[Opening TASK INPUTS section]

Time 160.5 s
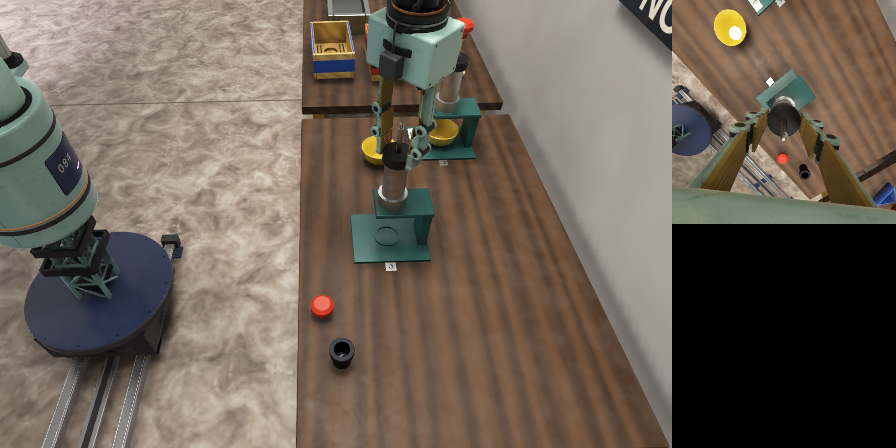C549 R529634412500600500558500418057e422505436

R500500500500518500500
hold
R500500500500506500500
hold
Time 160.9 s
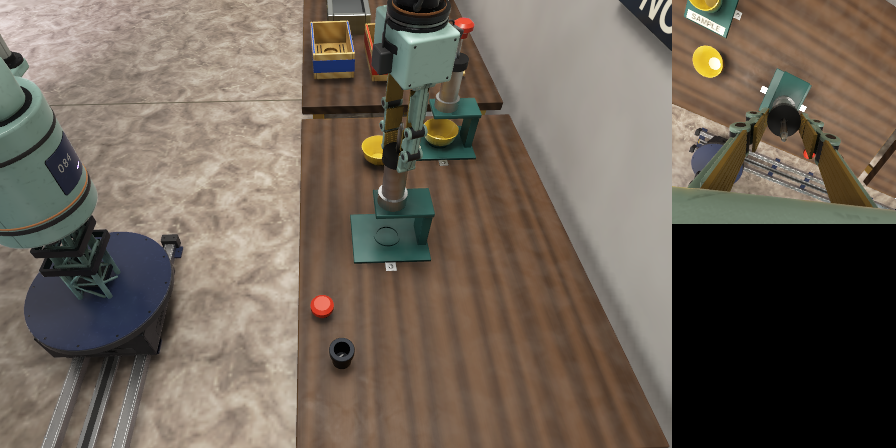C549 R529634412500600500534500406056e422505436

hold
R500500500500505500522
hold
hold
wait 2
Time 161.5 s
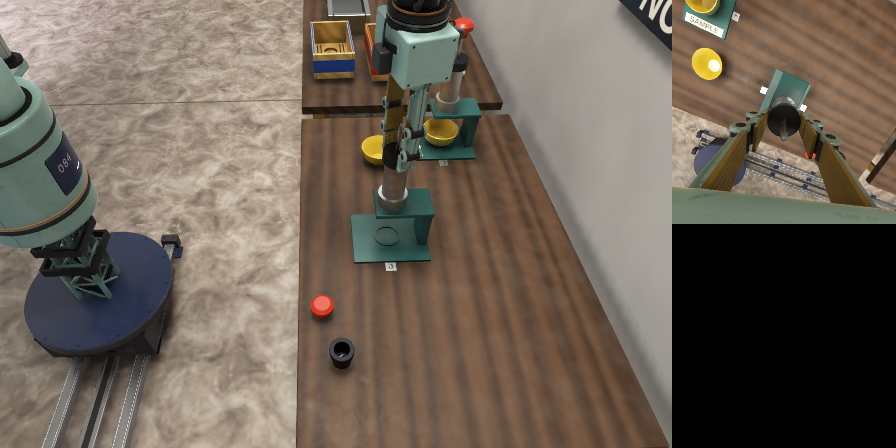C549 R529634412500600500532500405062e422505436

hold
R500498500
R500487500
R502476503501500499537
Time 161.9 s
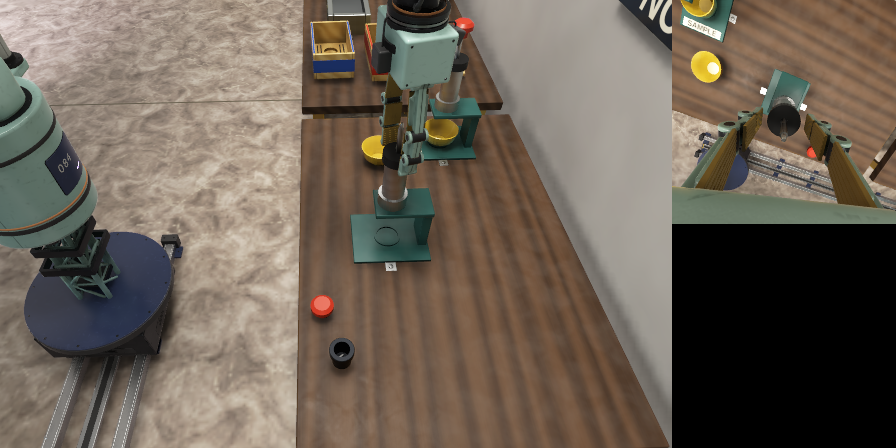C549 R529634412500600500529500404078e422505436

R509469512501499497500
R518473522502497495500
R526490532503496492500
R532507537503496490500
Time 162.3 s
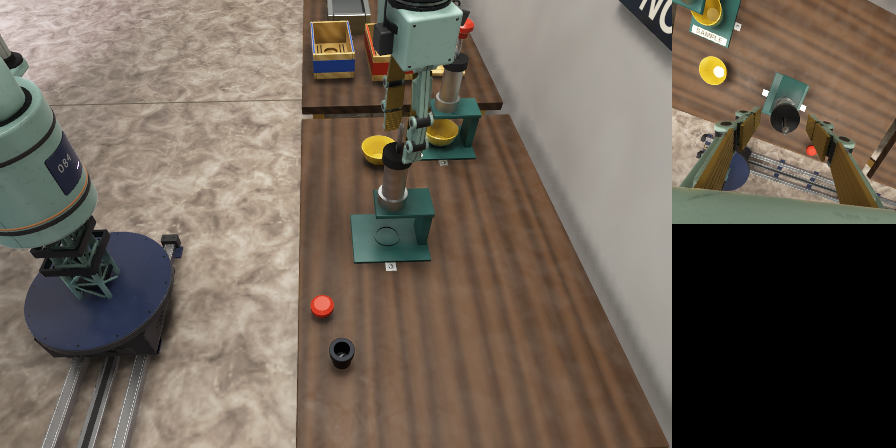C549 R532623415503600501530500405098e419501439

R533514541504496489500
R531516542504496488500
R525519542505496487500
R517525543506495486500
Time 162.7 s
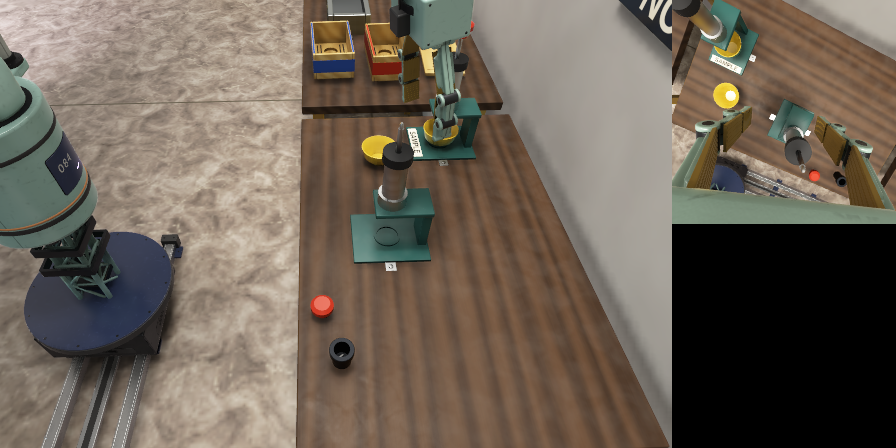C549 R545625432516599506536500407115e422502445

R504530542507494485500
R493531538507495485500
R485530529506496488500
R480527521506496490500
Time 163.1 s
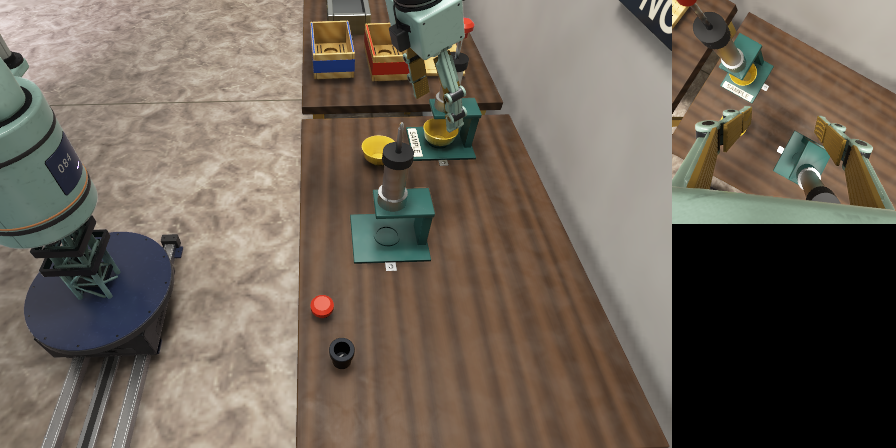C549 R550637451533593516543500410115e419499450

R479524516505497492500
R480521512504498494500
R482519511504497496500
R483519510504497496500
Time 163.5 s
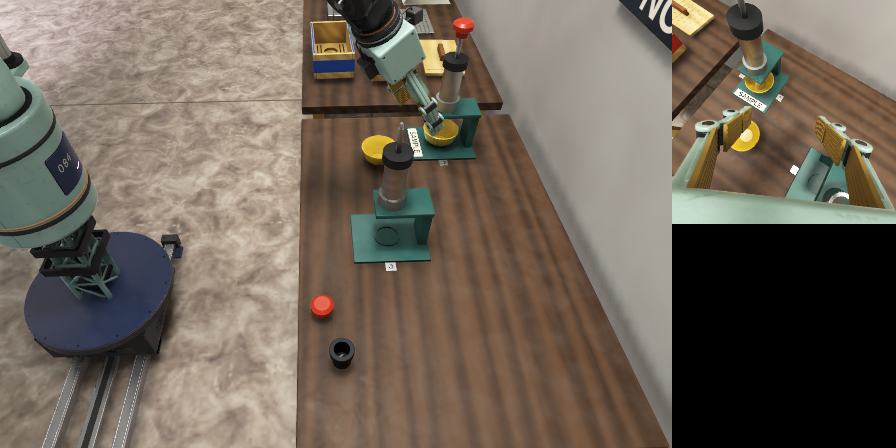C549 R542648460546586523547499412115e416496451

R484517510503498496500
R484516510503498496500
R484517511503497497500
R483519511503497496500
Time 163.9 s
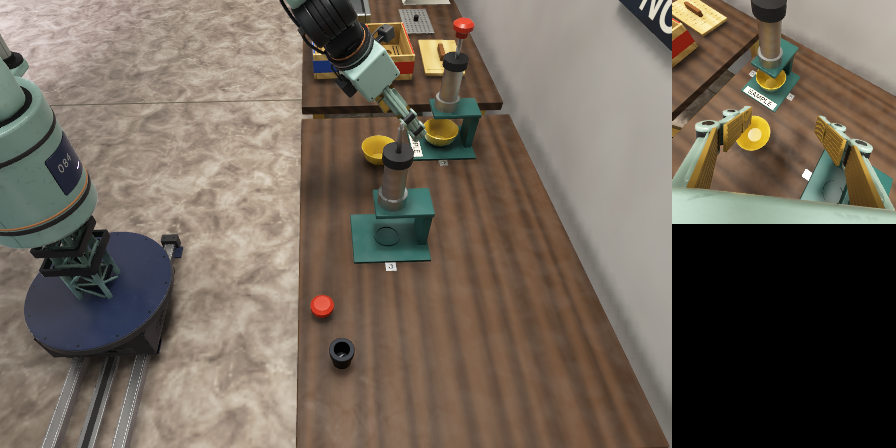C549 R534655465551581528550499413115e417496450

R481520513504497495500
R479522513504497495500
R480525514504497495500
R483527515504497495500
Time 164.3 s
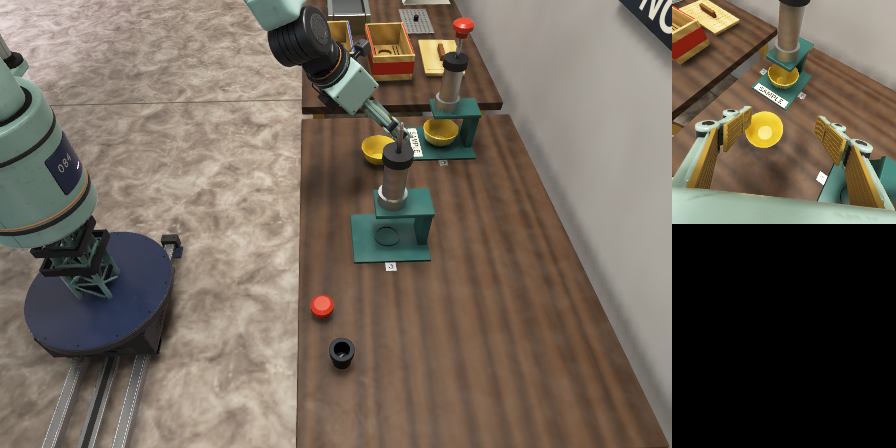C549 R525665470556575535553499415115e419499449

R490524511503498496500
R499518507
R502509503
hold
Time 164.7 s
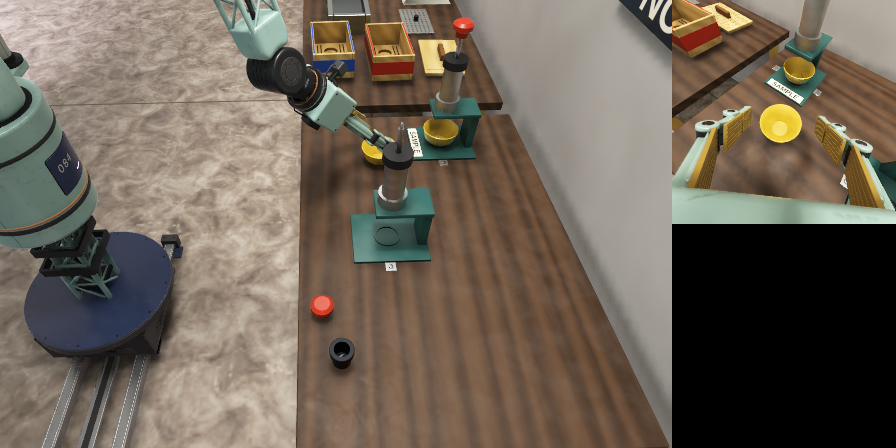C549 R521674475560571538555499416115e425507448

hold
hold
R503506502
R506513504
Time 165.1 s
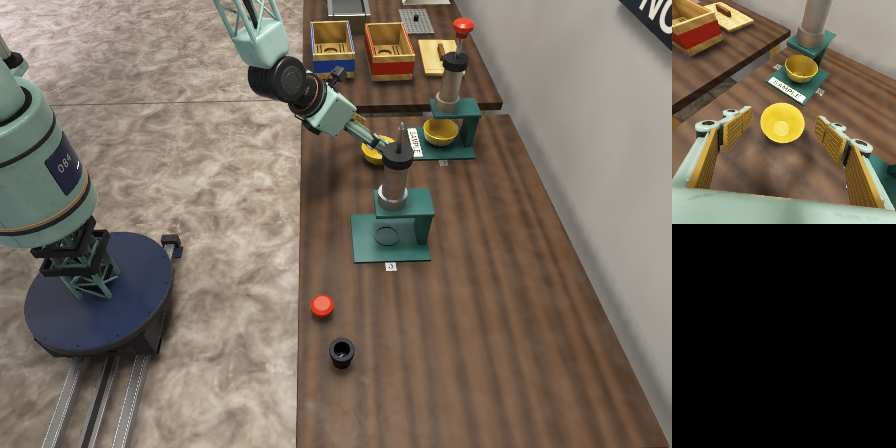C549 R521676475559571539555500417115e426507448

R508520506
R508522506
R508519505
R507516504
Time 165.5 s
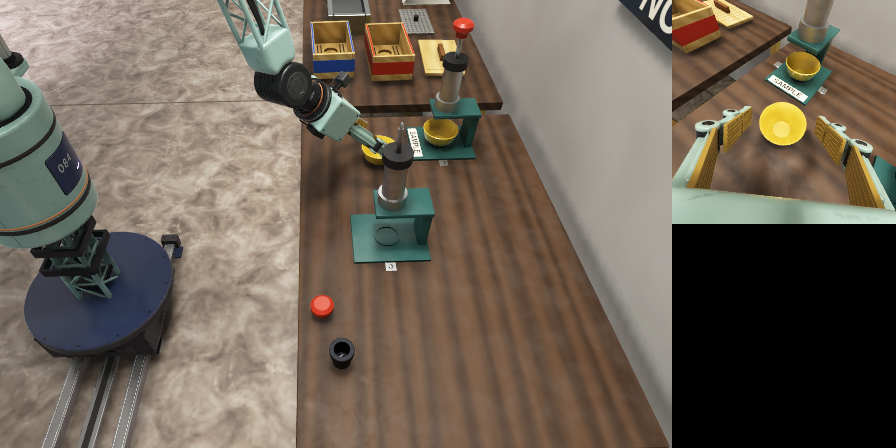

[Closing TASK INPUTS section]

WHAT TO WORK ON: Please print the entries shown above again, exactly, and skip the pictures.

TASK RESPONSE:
Time 160.5 s
C549 R529634412500600500558500418057e422505436

R500500500500518500500
hold
R500500500500506500500
hold
Time 160.9 s
C549 R529634412500600500534500406056e422505436

hold
R500500500500505500522
hold
hold
wait 2
Time 161.5 s
C549 R529634412500600500532500405062e422505436

hold
R500498500
R500487500
R502476503501500499537
Time 161.9 s
C549 R529634412500600500529500404078e422505436

R509469512501499497500
R518473522502497495500
R526490532503496492500
R532507537503496490500
Time 162.3 s
C549 R532623415503600501530500405098e419501439

R533514541504496489500
R531516542504496488500
R525519542505496487500
R517525543506495486500
Time 162.7 s
C549 R545625432516599506536500407115e422502445

R504530542507494485500
R493531538507495485500
R485530529506496488500
R480527521506496490500
Time 163.1 s
C549 R550637451533593516543500410115e419499450

R479524516505497492500
R480521512504498494500
R482519511504497496500
R483519510504497496500
Time 163.5 s
C549 R542648460546586523547499412115e416496451

R484517510503498496500
R484516510503498496500
R484517511503497497500
R483519511503497496500
Time 163.9 s
C549 R534655465551581528550499413115e417496450

R481520513504497495500
R479522513504497495500
R480525514504497495500
R483527515504497495500
Time 164.3 s
C549 R525665470556575535553499415115e419499449

R490524511503498496500
R499518507
R502509503
hold
Time 164.7 s
C549 R521674475560571538555499416115e425507448

hold
hold
R503506502
R506513504
Time 165.1 s
C549 R521676475559571539555500417115e426507448

R508520506
R508522506
R508519505
R507516504
Time 165.5 s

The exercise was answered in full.